History
Scotland’s Story By H E Marshall Galore Park pound;16.99
Great Tales from English History: The Battle of the Boyne to DNA Robert Lacey Little, Brown pound;14.99 16-plus and adult
Sean Lang discovers it’s not so much a question of truth as a matter of capitals in these Merry Tales of the Past
Storytelling in history is back in favour at last and publishers have started unearthing juicy tales of battles and beheadings with not a historical source in sight. Henrietta Marshall’s Our Island Story, first published in 1905, turned David Starkey, the TV historian, on to history - so she has much to answer for. Her newly reprinted Kings and Things, first published in 1937, covers the same ground in a twee bedtime-story style, with Much Use of Capital Letters. “Yes, Life (in Elizabethan times) was Interesting and Safe and Comfortable. But the Queen was growing old. The Queen was growing Very Old.” Edward VIII “wished to marry a Lady that many of the Top Best People all over the Empire thought would not make a Good Queen”. Because they thought her a gold-digging American floozie, actually.

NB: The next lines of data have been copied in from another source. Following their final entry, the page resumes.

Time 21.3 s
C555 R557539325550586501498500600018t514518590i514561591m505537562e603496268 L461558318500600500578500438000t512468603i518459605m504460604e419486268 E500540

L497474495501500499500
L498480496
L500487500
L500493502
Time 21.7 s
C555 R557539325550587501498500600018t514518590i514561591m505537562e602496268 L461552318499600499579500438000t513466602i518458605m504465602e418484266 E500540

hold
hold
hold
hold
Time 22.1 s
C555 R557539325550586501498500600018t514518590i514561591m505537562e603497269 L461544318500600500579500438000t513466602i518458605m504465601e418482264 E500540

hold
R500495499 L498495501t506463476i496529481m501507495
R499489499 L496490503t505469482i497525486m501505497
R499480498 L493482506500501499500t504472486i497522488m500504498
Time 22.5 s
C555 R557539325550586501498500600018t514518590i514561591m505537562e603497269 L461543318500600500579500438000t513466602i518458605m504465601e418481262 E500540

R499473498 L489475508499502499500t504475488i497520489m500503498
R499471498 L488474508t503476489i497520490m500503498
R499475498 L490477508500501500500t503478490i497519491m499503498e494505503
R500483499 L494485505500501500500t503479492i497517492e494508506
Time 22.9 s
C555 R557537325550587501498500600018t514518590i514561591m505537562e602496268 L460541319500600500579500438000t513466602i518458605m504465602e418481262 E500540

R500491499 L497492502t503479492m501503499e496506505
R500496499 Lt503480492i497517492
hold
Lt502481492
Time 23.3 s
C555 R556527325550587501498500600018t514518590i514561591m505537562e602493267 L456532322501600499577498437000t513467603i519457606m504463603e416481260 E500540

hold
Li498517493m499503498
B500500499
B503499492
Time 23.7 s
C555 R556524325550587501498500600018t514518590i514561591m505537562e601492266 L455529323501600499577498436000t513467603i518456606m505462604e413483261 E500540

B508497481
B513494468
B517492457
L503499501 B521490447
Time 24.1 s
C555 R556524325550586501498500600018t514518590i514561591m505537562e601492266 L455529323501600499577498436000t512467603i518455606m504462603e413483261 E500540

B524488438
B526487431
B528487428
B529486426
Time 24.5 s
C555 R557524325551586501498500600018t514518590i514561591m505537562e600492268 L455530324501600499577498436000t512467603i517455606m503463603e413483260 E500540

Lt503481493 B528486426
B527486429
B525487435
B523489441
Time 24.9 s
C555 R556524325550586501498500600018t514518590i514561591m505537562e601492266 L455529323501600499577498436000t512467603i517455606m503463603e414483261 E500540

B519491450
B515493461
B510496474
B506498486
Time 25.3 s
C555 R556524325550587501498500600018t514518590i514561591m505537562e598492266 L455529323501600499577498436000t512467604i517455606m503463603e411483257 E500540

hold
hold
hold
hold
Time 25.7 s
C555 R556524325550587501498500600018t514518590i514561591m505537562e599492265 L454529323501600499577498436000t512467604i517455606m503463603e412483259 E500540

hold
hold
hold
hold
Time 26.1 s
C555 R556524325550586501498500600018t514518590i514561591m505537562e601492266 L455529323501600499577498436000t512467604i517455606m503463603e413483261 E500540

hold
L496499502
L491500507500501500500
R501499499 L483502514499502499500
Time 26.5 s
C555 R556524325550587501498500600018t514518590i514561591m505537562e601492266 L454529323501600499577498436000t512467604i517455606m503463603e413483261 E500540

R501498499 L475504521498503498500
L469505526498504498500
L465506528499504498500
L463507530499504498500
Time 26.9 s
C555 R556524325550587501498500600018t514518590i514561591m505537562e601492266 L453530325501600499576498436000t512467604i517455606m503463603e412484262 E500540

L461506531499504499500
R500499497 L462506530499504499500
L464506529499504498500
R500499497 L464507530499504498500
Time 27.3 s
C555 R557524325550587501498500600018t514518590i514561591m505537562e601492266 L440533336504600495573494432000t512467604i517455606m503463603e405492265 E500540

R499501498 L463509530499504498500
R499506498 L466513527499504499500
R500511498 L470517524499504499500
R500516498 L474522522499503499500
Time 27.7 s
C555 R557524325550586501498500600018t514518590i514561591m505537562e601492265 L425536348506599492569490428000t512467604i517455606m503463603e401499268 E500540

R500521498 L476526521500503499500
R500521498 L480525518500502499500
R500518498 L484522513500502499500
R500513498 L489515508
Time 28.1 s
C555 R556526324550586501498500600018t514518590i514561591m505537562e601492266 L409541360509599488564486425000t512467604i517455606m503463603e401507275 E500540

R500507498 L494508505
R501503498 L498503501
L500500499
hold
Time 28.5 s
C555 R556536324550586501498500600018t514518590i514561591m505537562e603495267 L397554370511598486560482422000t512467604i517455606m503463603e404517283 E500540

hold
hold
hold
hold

A bit saccharine for the school library - better for the Christmas stocking Scotland’s Story offers what it says on the cover - apart from David Starkey’s promise that the author is “astonishingly accurate”. As in Our Island Story, Henrietta Marshall intermingles fact, legend and outright fantasy so that Shakespeare’s version of Duncan and Macbeth is presented as true, which it isn’t, and - astonishingly - the date of the union of the Scottish and English crowns is wrong by five years. Interestingly, all those heroes from English history who were Brave and Bold and Wise in Kings and Things come out as Greedy and Bullying and Bad when they feature in Scotland’s Story. But if you yearn for stirring tales of Wallace, Montrose and Argyle, and don’t mind too much about the facts, this will last you until well after Hogmanay Robert Lacey finishes his trilogy with a volume that takes us up to Watson and Crick announcing DNA to their local pub. The tales are short vignettes, no more than four or five pages each, many with a link to today: William of Orange (Willem van Oranje) was nearly killed at the Boyne (modern Catholic graffiti: “1690? Let’s have a replay!”); Captain Bligh was actually a comparatively benign and indulgent commander (just don’t tell Hollywood); and no fewer than 16 English football clubs named their terraces “kops”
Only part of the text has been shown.